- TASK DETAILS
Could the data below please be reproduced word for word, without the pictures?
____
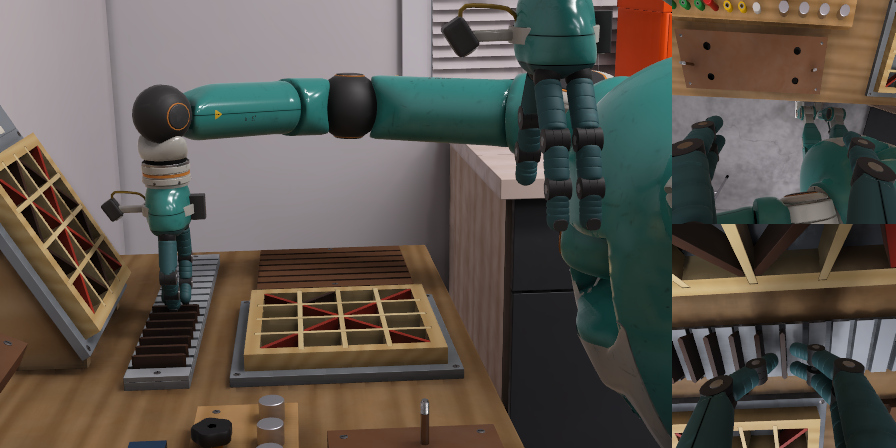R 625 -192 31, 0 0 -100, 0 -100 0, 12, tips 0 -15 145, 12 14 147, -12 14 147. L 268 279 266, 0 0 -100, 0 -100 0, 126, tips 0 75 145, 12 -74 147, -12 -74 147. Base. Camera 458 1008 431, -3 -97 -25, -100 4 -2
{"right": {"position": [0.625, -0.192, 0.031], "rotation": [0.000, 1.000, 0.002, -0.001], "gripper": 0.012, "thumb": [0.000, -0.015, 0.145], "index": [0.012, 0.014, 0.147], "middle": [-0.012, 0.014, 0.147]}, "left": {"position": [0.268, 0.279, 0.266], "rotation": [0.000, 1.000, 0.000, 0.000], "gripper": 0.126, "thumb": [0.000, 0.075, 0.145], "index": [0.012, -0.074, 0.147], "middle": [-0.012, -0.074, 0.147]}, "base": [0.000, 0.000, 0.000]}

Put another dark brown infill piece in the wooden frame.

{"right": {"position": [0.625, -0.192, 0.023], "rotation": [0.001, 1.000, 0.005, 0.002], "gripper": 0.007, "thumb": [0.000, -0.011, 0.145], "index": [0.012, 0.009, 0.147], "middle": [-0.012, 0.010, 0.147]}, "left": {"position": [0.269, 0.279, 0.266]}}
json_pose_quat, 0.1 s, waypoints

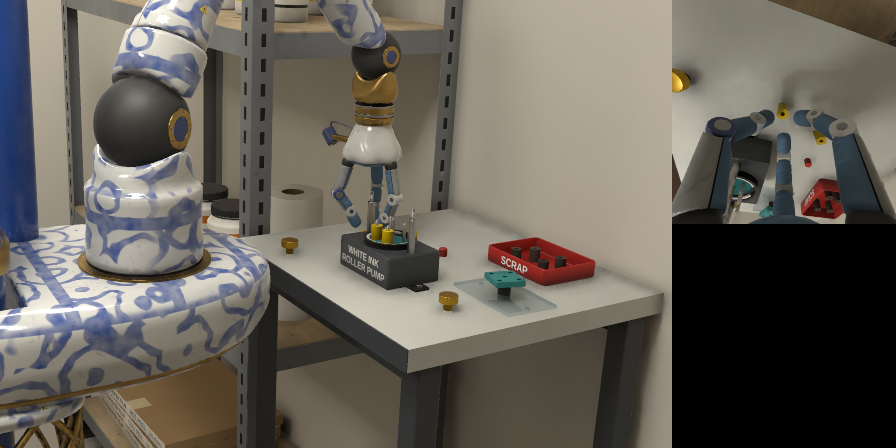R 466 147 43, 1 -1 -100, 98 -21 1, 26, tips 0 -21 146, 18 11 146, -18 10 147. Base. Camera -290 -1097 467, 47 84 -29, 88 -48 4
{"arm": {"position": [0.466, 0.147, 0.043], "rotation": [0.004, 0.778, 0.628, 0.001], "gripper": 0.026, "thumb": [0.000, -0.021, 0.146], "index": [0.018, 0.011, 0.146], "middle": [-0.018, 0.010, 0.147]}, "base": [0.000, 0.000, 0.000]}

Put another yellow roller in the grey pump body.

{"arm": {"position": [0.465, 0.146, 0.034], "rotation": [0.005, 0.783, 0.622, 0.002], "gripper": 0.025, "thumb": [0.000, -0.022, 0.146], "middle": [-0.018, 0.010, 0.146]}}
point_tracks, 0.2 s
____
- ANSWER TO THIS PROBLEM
R 625 -192 31, 0 0 -100, 0 -100 0, 12, tips 0 -15 145, 12 14 147, -12 14 147. L 268 279 266, 0 0 -100, 0 -100 0, 126, tips 0 75 145, 12 -74 147, -12 -74 147. Base. Camera 458 1008 431, -3 -97 -25, -100 4 -2
{"right": {"position": [0.625, -0.192, 0.031], "rotation": [0.000, 1.000, 0.002, -0.001], "gripper": 0.012, "thumb": [0.000, -0.015, 0.145], "index": [0.012, 0.014, 0.147], "middle": [-0.012, 0.014, 0.147]}, "left": {"position": [0.268, 0.279, 0.266], "rotation": [0.000, 1.000, 0.000, 0.000], "gripper": 0.126, "thumb": [0.000, 0.075, 0.145], "index": [0.012, -0.074, 0.147], "middle": [-0.012, -0.074, 0.147]}, "base": [0.000, 0.000, 0.000]}

Put another dark brown infill piece in the wooden frame.

{"right": {"position": [0.625, -0.192, 0.023], "rotation": [0.001, 1.000, 0.005, 0.002], "gripper": 0.007, "thumb": [0.000, -0.011, 0.145], "index": [0.012, 0.009, 0.147], "middle": [-0.012, 0.010, 0.147]}, "left": {"position": [0.269, 0.279, 0.266]}}
json_pose_quat, 0.1 s, waypoints

R 466 147 43, 1 -1 -100, 98 -21 1, 26, tips 0 -21 146, 18 11 146, -18 10 147. Base. Camera -290 -1097 467, 47 84 -29, 88 -48 4
{"arm": {"position": [0.466, 0.147, 0.043], "rotation": [0.004, 0.778, 0.628, 0.001], "gripper": 0.026, "thumb": [0.000, -0.021, 0.146], "index": [0.018, 0.011, 0.146], "middle": [-0.018, 0.010, 0.147]}, "base": [0.000, 0.000, 0.000]}

Put another yellow roller in the grey pump body.

{"arm": {"position": [0.465, 0.146, 0.034], "rotation": [0.005, 0.783, 0.622, 0.002], "gripper": 0.025, "thumb": [0.000, -0.022, 0.146], "middle": [-0.018, 0.010, 0.146]}}
point_tracks, 0.2 s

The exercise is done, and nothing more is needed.